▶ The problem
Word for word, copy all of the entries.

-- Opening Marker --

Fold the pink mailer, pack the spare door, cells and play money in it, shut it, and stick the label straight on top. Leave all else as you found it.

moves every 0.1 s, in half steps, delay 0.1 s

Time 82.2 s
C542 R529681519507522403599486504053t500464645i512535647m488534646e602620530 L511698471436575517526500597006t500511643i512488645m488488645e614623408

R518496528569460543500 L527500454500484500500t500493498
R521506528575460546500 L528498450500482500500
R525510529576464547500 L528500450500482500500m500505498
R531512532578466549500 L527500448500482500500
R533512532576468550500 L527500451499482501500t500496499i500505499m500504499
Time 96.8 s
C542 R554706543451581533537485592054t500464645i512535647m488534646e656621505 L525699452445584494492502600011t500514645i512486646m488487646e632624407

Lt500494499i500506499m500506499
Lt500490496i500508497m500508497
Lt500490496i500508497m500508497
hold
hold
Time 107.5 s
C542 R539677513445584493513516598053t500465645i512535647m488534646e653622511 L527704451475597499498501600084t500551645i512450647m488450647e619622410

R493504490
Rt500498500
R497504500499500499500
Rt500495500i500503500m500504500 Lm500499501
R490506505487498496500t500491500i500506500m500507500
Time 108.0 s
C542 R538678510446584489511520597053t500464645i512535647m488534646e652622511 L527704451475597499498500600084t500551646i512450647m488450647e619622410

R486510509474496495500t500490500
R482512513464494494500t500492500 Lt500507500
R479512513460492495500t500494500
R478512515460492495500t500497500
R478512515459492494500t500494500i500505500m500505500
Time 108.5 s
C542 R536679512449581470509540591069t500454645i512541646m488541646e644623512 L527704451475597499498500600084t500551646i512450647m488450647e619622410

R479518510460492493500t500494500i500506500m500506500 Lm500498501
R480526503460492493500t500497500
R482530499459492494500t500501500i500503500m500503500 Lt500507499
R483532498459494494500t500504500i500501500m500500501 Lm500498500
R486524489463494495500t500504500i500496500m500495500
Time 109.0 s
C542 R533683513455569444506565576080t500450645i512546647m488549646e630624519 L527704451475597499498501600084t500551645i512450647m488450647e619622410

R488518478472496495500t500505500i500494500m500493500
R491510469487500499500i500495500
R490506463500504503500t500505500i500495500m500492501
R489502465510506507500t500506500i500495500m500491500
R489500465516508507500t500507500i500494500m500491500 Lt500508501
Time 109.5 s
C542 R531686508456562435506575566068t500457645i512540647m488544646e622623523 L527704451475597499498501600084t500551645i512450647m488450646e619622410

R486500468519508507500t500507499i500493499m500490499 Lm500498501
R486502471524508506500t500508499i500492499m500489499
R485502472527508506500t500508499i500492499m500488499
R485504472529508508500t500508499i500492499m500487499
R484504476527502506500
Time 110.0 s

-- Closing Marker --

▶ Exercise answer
Fold the pink mailer, pack the spare door, cells and play money in it, shut it, and stick the label straight on top. Leave all else as you found it.

moves every 0.1 s, in half steps, delay 0.1 s

Time 82.2 s
C542 R529681519507522403599486504053t500464645i512535647m488534646e602620530 L511698471436575517526500597006t500511643i512488645m488488645e614623408

R518496528569460543500 L527500454500484500500t500493498
R521506528575460546500 L528498450500482500500
R525510529576464547500 L528500450500482500500m500505498
R531512532578466549500 L527500448500482500500
R533512532576468550500 L527500451499482501500t500496499i500505499m500504499
Time 96.8 s
C542 R554706543451581533537485592054t500464645i512535647m488534646e656621505 L525699452445584494492502600011t500514645i512486646m488487646e632624407

Lt500494499i500506499m500506499
Lt500490496i500508497m500508497
Lt500490496i500508497m500508497
hold
hold
Time 107.5 s
C542 R539677513445584493513516598053t500465645i512535647m488534646e653622511 L527704451475597499498501600084t500551645i512450647m488450647e619622410

R493504490
Rt500498500
R497504500499500499500
Rt500495500i500503500m500504500 Lm500499501
R490506505487498496500t500491500i500506500m500507500
Time 108.0 s
C542 R538678510446584489511520597053t500464645i512535647m488534646e652622511 L527704451475597499498500600084t500551646i512450647m488450647e619622410

R486510509474496495500t500490500
R482512513464494494500t500492500 Lt500507500
R479512513460492495500t500494500
R478512515460492495500t500497500
R478512515459492494500t500494500i500505500m500505500
Time 108.5 s
C542 R536679512449581470509540591069t500454645i512541646m488541646e644623512 L527704451475597499498500600084t500551646i512450647m488450647e619622410

R479518510460492493500t500494500i500506500m500506500 Lm500498501
R480526503460492493500t500497500
R482530499459492494500t500501500i500503500m500503500 Lt500507499
R483532498459494494500t500504500i500501500m500500501 Lm500498500
R486524489463494495500t500504500i500496500m500495500
Time 109.0 s
C542 R533683513455569444506565576080t500450645i512546647m488549646e630624519 L527704451475597499498501600084t500551645i512450647m488450647e619622410

R488518478472496495500t500505500i500494500m500493500
R491510469487500499500i500495500
R490506463500504503500t500505500i500495500m500492501
R489502465510506507500t500506500i500495500m500491500
R489500465516508507500t500507500i500494500m500491500 Lt500508501
Time 109.5 s
C542 R531686508456562435506575566068t500457645i512540647m488544646e622623523 L527704451475597499498501600084t500551645i512450647m488450646e619622410

R486500468519508507500t500507499i500493499m500490499 Lm500498501
R486502471524508506500t500508499i500492499m500489499
R485502472527508506500t500508499i500492499m500488499
R485504472529508508500t500508499i500492499m500487499
R484504476527502506500
Time 110.0 s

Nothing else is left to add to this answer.